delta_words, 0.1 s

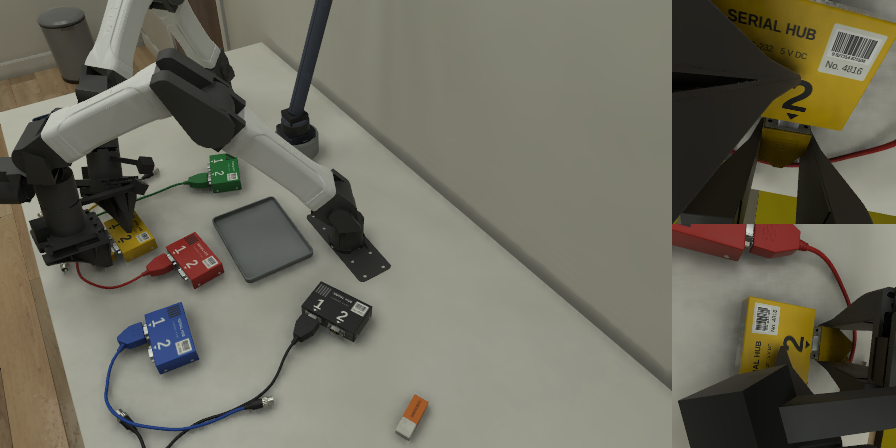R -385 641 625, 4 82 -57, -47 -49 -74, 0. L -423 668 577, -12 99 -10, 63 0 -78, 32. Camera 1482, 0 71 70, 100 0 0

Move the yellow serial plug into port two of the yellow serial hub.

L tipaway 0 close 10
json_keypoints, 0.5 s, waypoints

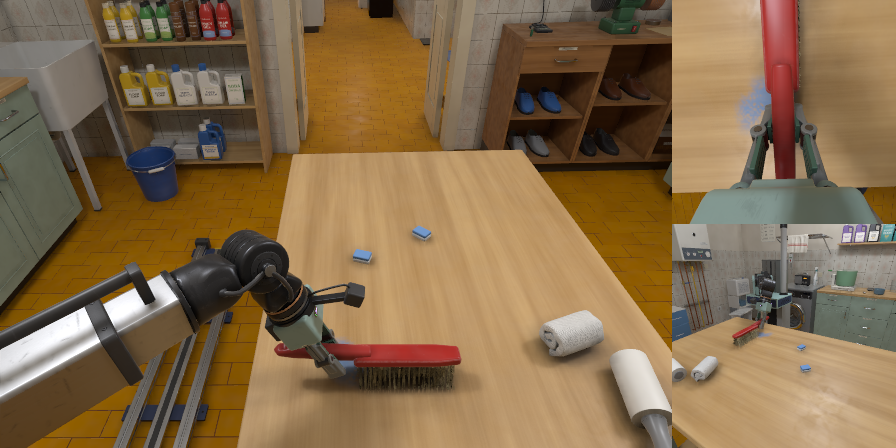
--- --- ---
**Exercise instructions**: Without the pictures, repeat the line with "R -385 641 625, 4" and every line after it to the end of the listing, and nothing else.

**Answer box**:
R -385 641 625, 4 82 -57, -47 -49 -74, 0. L -423 668 577, -12 99 -10, 63 0 -78, 32. Camera 1482, 0 71 70, 100 0 0

Move the yellow serial plug into port two of the yellow serial hub.

L tipaway 0 close 10
json_keypoints, 0.5 s, waypoints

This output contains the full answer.